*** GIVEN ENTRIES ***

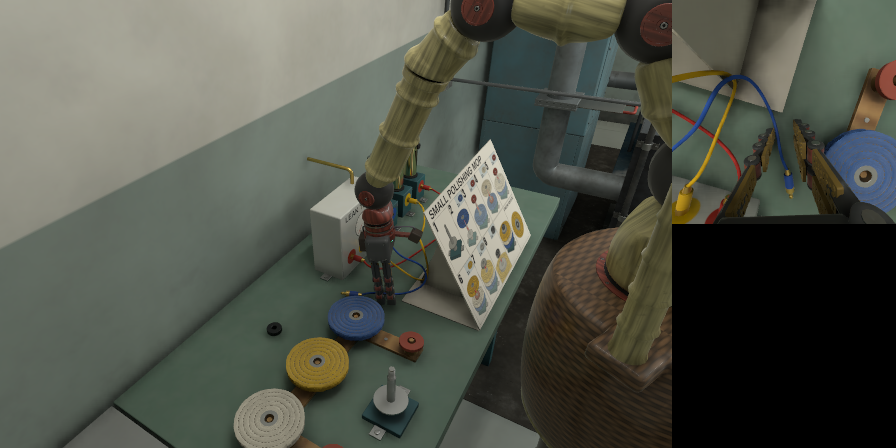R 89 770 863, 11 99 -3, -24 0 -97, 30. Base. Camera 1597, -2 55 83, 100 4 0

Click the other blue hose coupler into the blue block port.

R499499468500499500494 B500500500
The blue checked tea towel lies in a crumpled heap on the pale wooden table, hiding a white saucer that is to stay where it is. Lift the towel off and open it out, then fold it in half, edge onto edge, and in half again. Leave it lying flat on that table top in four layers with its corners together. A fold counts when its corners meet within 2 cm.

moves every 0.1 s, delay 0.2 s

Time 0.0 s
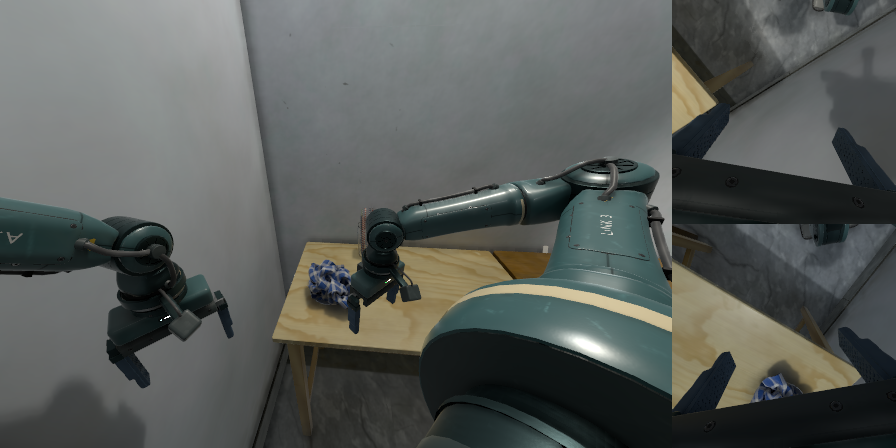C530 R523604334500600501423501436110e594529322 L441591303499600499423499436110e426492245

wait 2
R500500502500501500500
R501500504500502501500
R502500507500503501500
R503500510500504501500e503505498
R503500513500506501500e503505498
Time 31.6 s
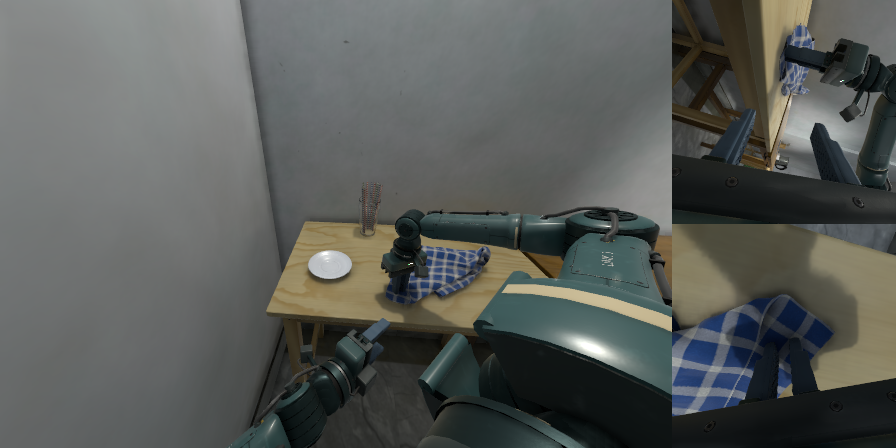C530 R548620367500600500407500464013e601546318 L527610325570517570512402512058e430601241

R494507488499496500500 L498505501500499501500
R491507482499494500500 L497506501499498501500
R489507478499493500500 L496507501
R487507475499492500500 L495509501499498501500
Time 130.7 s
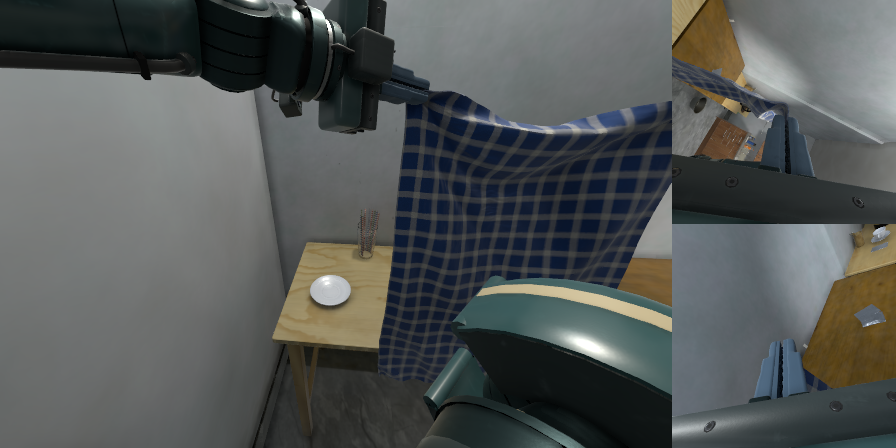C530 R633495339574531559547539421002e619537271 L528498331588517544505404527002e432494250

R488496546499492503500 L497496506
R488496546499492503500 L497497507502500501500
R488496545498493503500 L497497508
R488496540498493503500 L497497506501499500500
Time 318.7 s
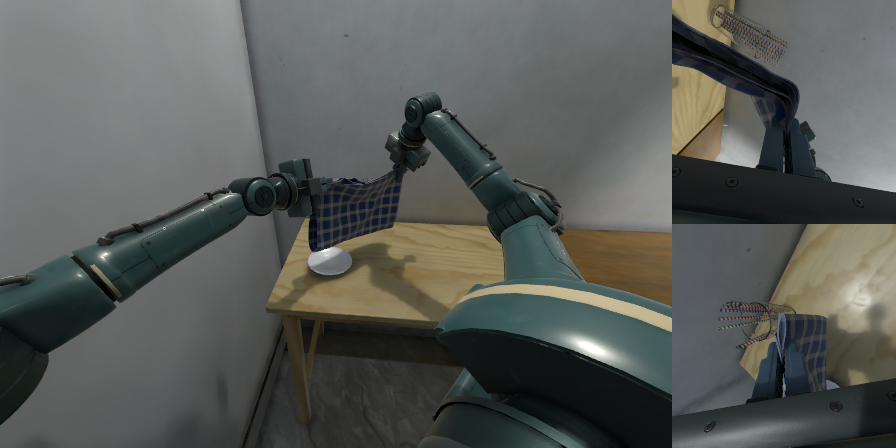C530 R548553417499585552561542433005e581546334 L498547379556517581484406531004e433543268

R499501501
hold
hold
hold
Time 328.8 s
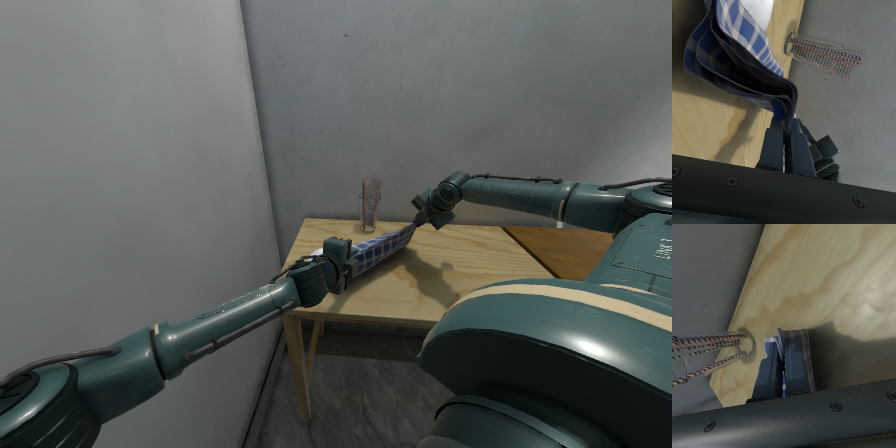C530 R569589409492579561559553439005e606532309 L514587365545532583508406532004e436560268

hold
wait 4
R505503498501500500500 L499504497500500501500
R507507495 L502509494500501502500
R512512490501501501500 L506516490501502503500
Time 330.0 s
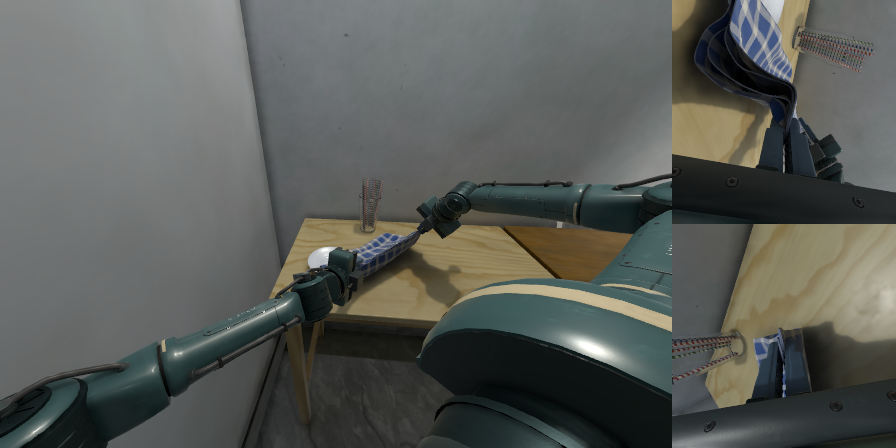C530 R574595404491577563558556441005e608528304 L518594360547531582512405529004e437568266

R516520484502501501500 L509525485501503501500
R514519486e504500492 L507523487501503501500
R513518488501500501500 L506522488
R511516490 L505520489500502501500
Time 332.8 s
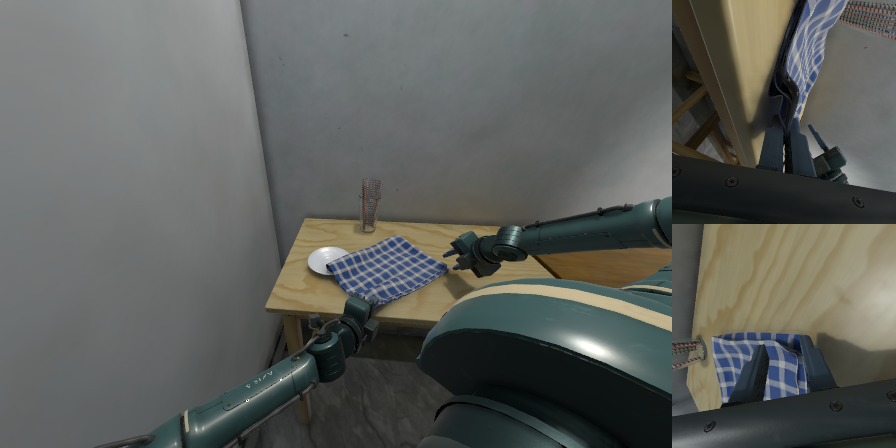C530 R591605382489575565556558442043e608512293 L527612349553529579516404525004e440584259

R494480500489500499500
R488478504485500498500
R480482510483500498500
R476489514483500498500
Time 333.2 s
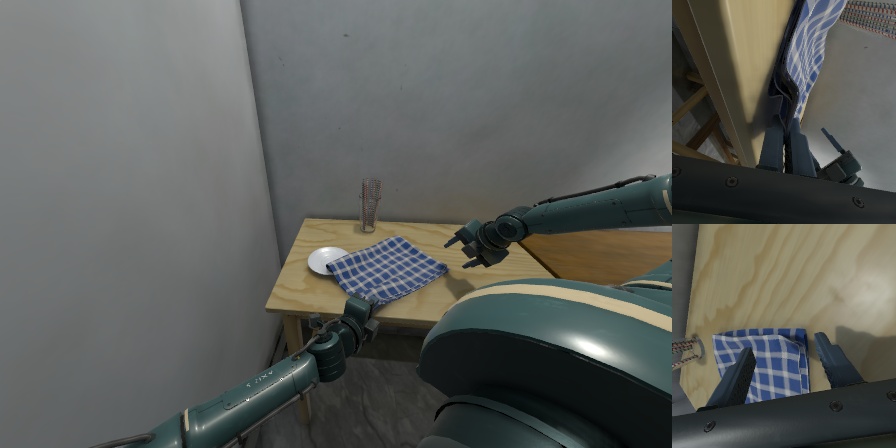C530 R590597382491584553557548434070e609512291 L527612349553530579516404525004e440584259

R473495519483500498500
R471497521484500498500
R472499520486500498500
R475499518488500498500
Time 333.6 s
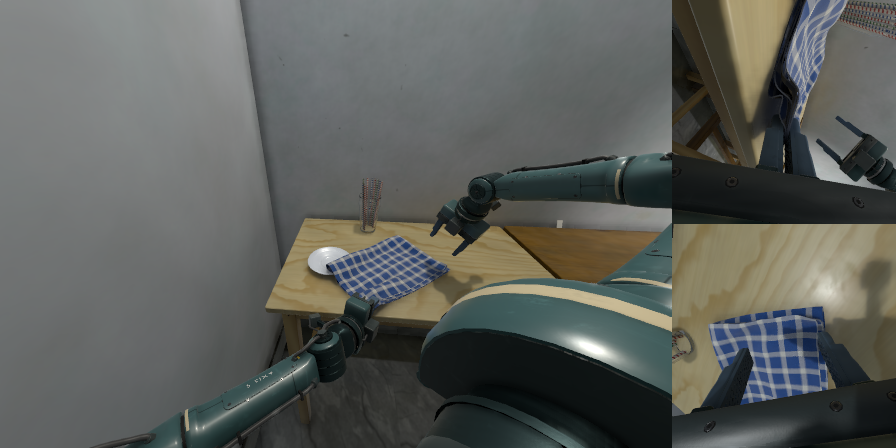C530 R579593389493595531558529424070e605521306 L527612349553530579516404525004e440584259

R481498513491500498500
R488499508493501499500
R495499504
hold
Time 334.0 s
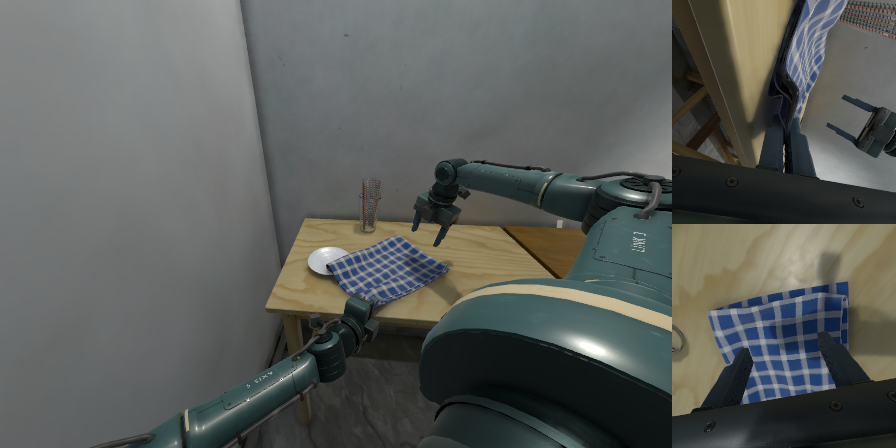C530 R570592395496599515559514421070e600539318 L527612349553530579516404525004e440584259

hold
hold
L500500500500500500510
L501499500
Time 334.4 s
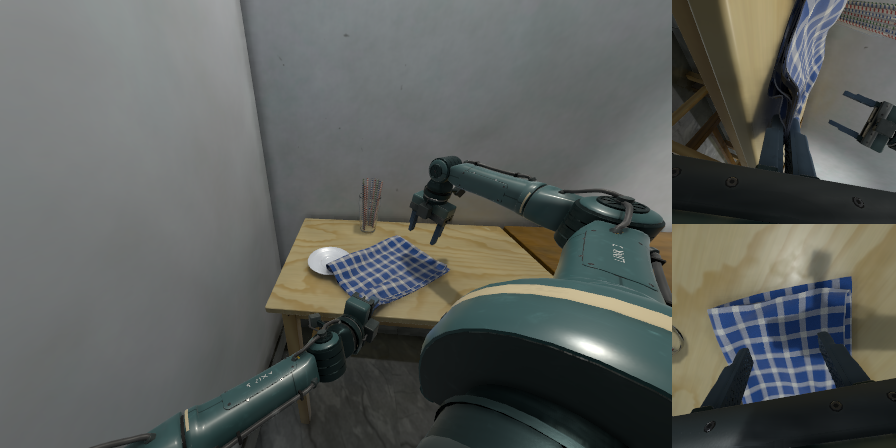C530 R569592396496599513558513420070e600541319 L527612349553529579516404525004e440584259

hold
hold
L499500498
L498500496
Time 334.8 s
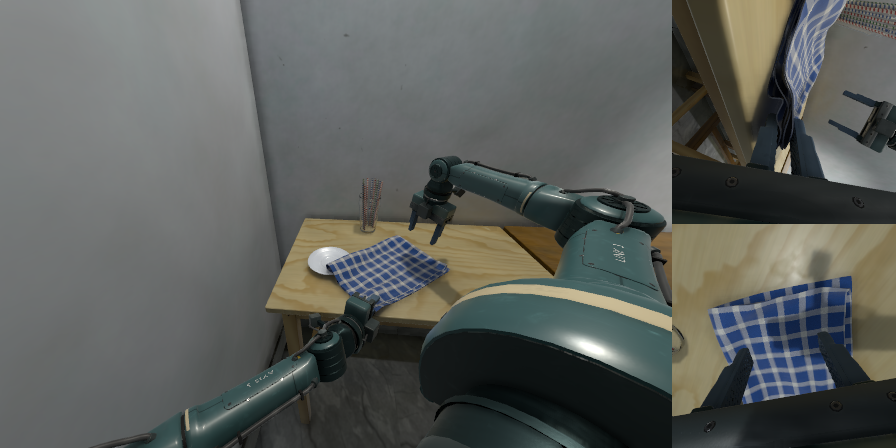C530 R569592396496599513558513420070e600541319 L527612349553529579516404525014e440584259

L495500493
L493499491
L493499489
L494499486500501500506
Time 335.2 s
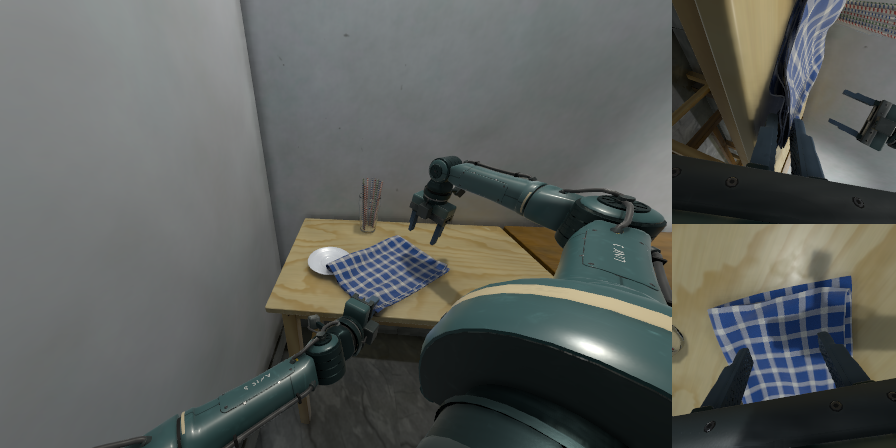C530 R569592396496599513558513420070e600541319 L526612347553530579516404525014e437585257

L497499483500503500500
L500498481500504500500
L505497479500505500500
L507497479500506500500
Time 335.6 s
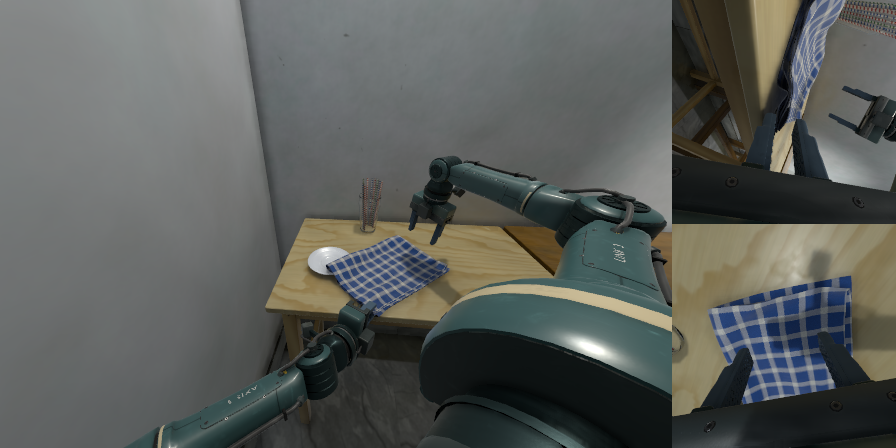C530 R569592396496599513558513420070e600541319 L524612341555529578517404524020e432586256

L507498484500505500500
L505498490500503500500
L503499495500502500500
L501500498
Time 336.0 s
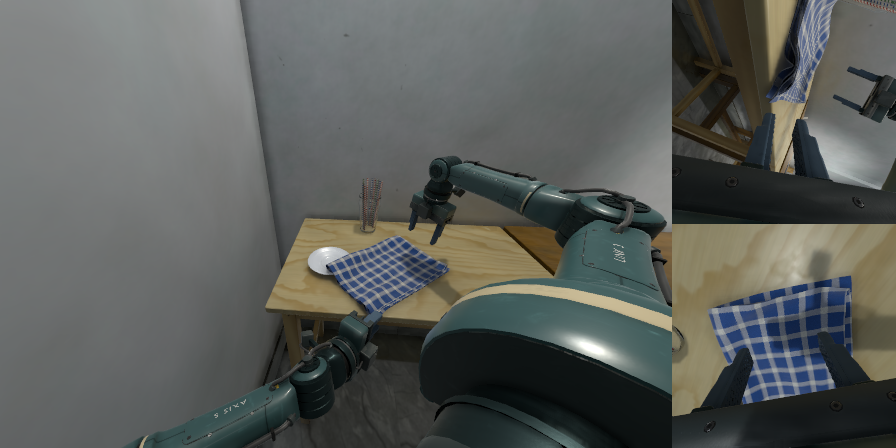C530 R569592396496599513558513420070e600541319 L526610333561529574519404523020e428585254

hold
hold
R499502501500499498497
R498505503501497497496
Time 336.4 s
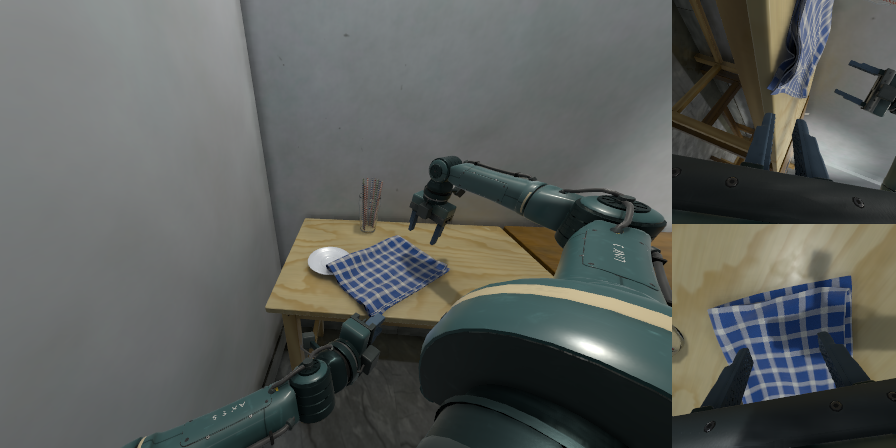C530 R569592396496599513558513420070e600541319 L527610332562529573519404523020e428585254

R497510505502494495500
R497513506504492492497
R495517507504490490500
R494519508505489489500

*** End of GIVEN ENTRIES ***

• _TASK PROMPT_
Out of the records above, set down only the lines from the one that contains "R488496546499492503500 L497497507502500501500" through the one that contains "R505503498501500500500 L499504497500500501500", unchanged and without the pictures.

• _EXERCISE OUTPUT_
R488496546499492503500 L497497507502500501500
R488496545498493503500 L497497508
R488496540498493503500 L497497506501499500500
Time 318.7 s
C530 R548553417499585552561542433005e581546334 L498547379556517581484406531004e433543268

R499501501
hold
hold
hold
Time 328.8 s
C530 R569589409492579561559553439005e606532309 L514587365545532583508406532004e436560268

hold
wait 4
R505503498501500500500 L499504497500500501500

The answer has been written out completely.